Voilà une phrase lourde de sens que j’ai récemment lu au milieu de mes facéties philosophiques. Et cette simple affirmation a éveillé en moi quelques réflexions… et cette question digne du bac philo 2010 (j’en ferai d’ailleurs la proposition) : Quand la société cesse-t-elle d’être solidaire ?

 

Bien sûr je n’ai pas oublié mes cours de philo (diantre, 8 ans déjà), et pour argumenter une réponse, il est essentiel de partir de la définition basique des mots employés.

 

Donc, premièrement, la société.

Du latin societas (« union, association »), provenant de socius (« compagnon, camarade »).

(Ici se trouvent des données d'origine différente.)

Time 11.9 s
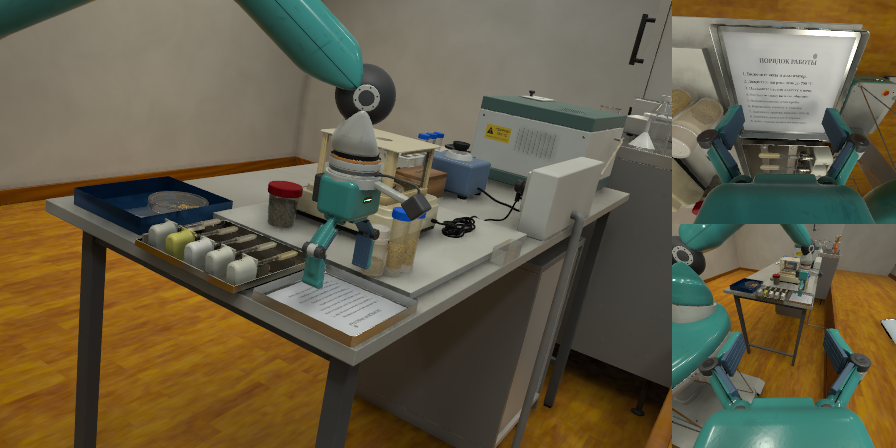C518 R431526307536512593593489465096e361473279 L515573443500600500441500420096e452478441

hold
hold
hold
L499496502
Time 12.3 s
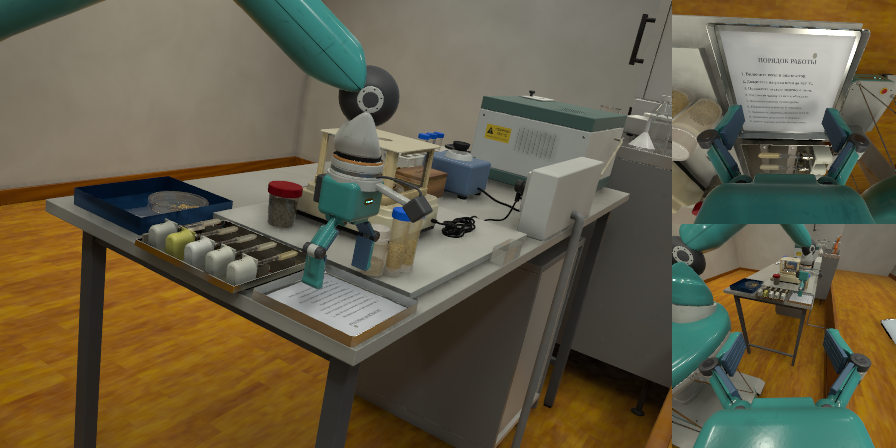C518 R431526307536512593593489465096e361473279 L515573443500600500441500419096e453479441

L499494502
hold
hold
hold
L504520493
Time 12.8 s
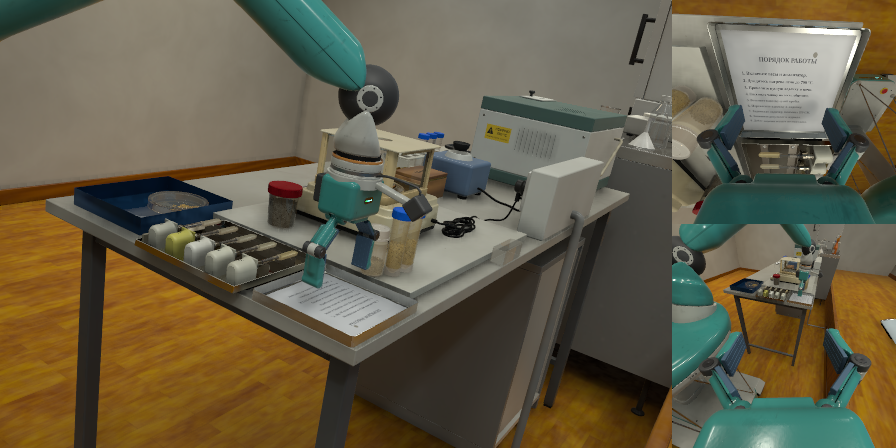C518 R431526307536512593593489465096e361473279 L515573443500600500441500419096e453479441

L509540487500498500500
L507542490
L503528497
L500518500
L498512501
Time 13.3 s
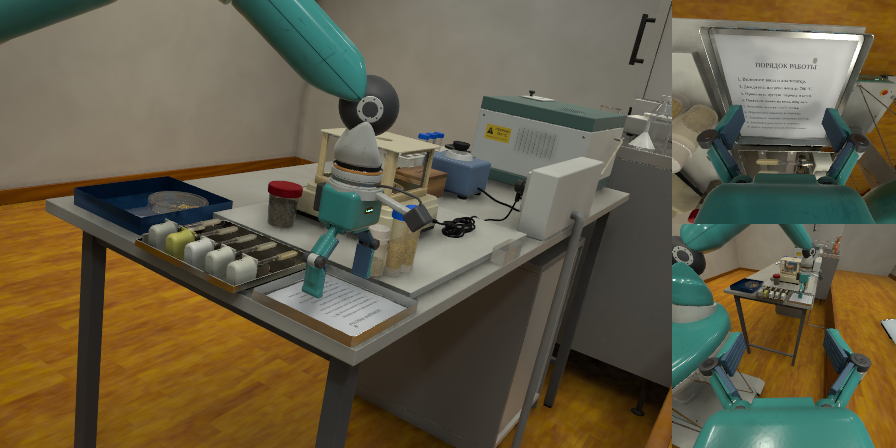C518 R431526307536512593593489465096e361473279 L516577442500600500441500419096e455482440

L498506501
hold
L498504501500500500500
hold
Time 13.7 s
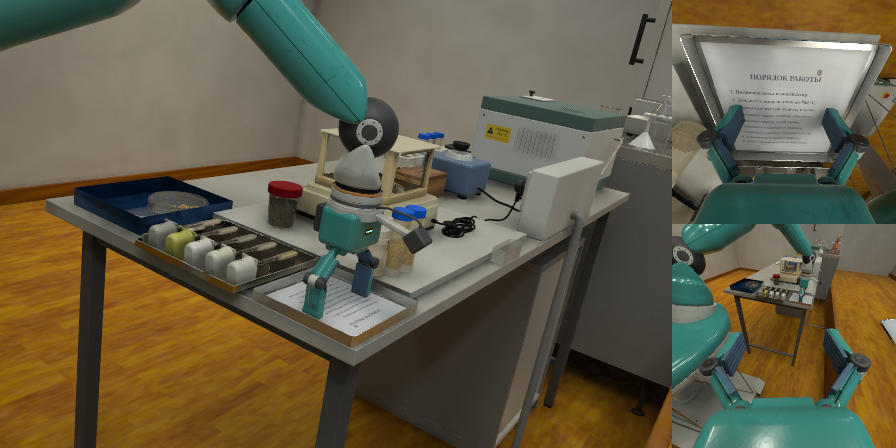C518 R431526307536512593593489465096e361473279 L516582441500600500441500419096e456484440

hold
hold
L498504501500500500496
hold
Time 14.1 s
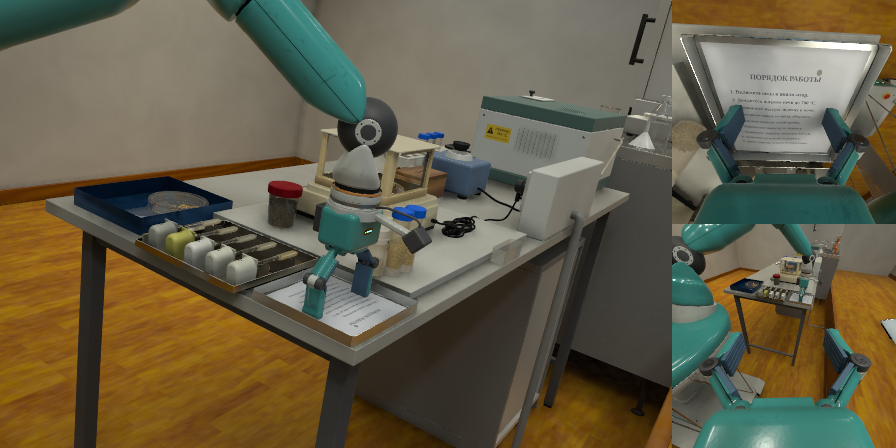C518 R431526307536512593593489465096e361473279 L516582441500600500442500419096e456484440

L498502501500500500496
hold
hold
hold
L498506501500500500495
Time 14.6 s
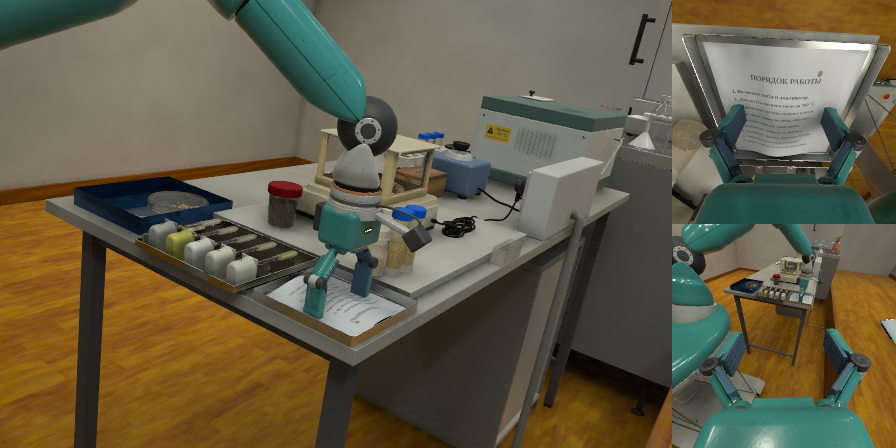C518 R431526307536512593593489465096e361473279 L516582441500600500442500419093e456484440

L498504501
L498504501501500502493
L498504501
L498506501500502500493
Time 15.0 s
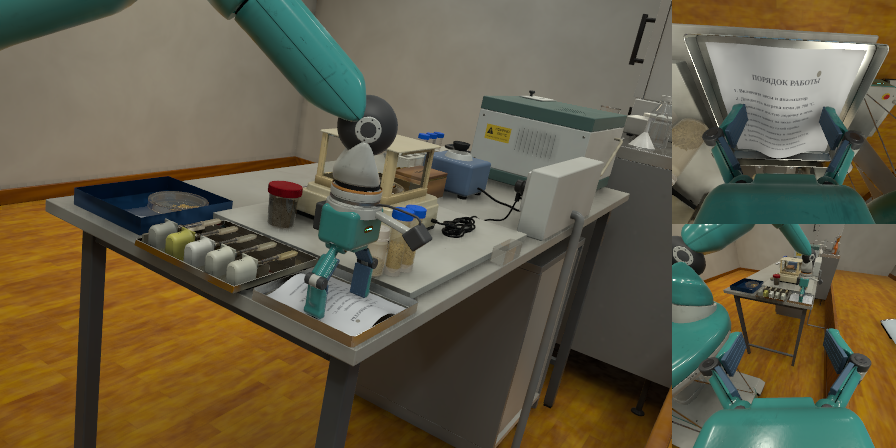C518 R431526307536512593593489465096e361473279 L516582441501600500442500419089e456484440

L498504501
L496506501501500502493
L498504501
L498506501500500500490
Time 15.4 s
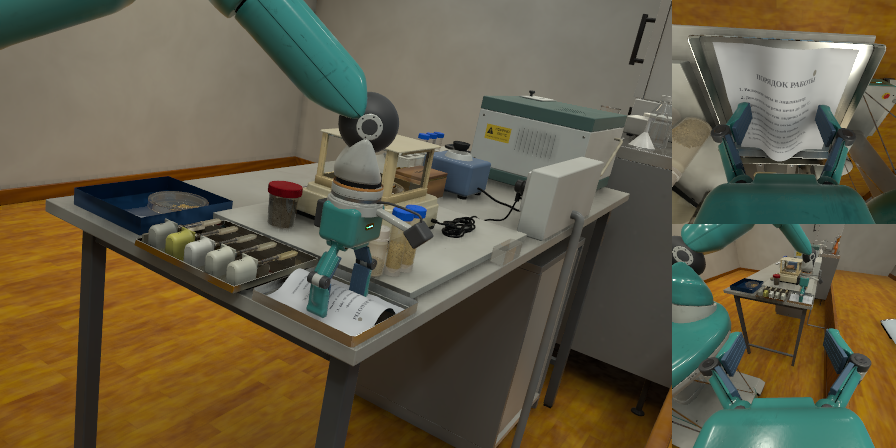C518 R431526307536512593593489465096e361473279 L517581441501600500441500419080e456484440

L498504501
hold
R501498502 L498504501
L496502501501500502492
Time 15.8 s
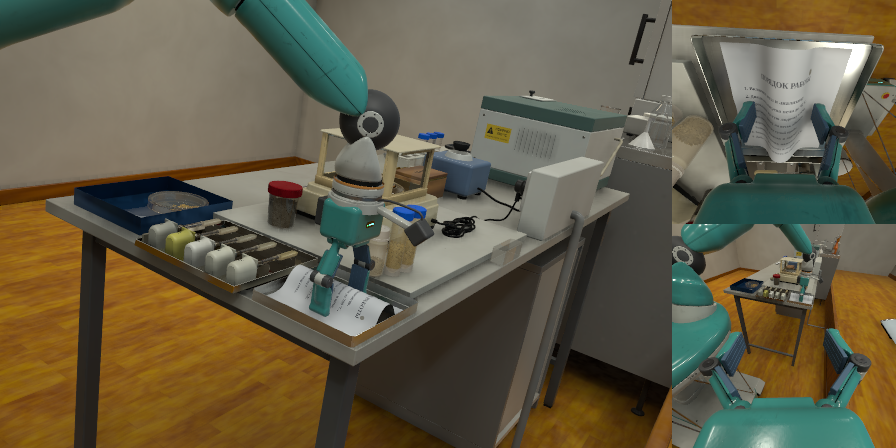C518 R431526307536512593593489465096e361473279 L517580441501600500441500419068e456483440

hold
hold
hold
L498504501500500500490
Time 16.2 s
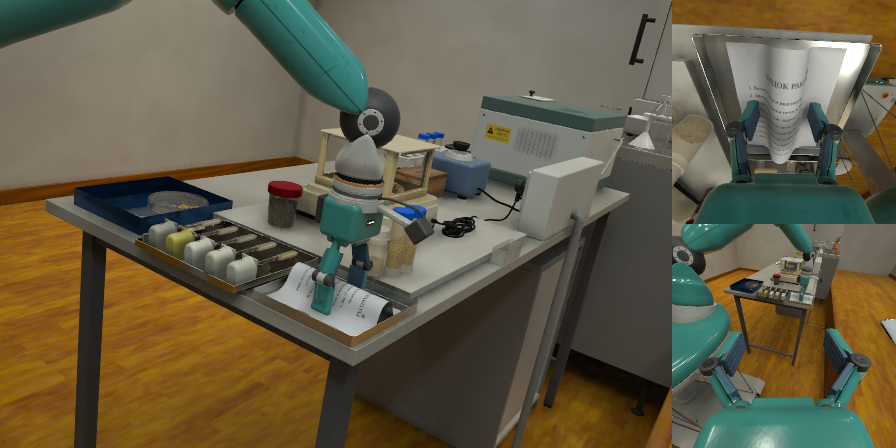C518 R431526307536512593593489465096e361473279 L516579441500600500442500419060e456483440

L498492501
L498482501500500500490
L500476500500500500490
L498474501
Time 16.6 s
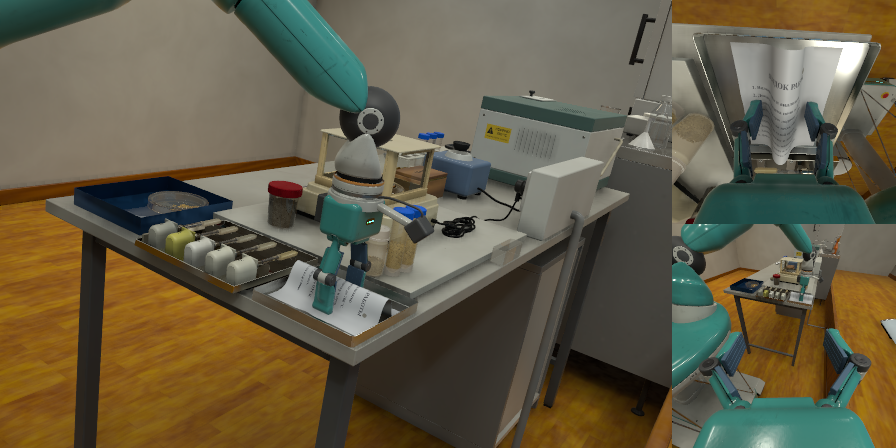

Bon autant dire qu’une société est donc un groupement de potes dépendant les uns des autres et associé par des principes, valeurs et comportement communs (remarque au passage, n’est-ce point une définition qui irait à tout troupeau d’animaux ?!).

 

Bon, maintenant, la solidarité.

Du latin solidus, (« consistant, résistant »). La solidarité renvoi donc à une force tirée d’un assemblage, d’une fusion. Soudé, associé nous sommes plus forts.

 

Et voilà, CQFD ! Voilà le lien inaliénable entre la solidarité et la société : l’association ! (ben oui quoi, sans m’en rendre compte j’ai utilisé ce terme dans mes deux définitions…).

 

Alors pourquoi la société aurait-elle une limite à la solidarité ? Peut-être ne suis-je pas partie d’une définition assez précise des deux termes…. Après tout, ils ont un concept analogue mais ont-ils des intérêts communs ?

 

L’intérêt de la société est à mon sens de fédérer des capacités individuelles pour fonder une entité complexe à même d’assurer sa survie (sans déconner ! écrire un truc comme ça sans s’aider d’un dico à 23h, le sujet m’inspire mes amis).

 

Et la solidarité ? Elle rejoint l’intérêt de la société au travers du rassemblement mais… je vois plus l’aspect solidaire comme une responsabilité collective d’entraide et de soutien les uns par rapport aux autres. Et bien oui, les problèmes rencontrés par l'un ou plusieurs des membres d’une société concernent l'ensemble du groupe. Les difficultés d’un être peuvent ainsi compromettre la survie du groupe entier.

 

C’est sans doute là que se situe la limite. La solidarité participe à la santé de la société au travers de l’entraide mais il arrive un moment où la personne en détresse freine la société au travers de sa demande d’aide. Elle devient un parasite. La solidarité s’arrête donc de manière semi-intuitive (donc parfaitement subjective) lorsque l’un de ses membres ne lui apporte plus rien et lui en demande trop.

 

Ainsi donc je pense montrer qu’aucune solidarité n’est désintéressée. Si elle l’était ce serait de la générosité (Du latin , « bonté de la race »).

 

Pour conclure (oui je ne dois pas écrire plus d’une page), j’ironise avec vous quelques instants sur cette simple question : « être solidaire, n’est-ce pas, d’une certaine façon, être égoïste ensemble ? »…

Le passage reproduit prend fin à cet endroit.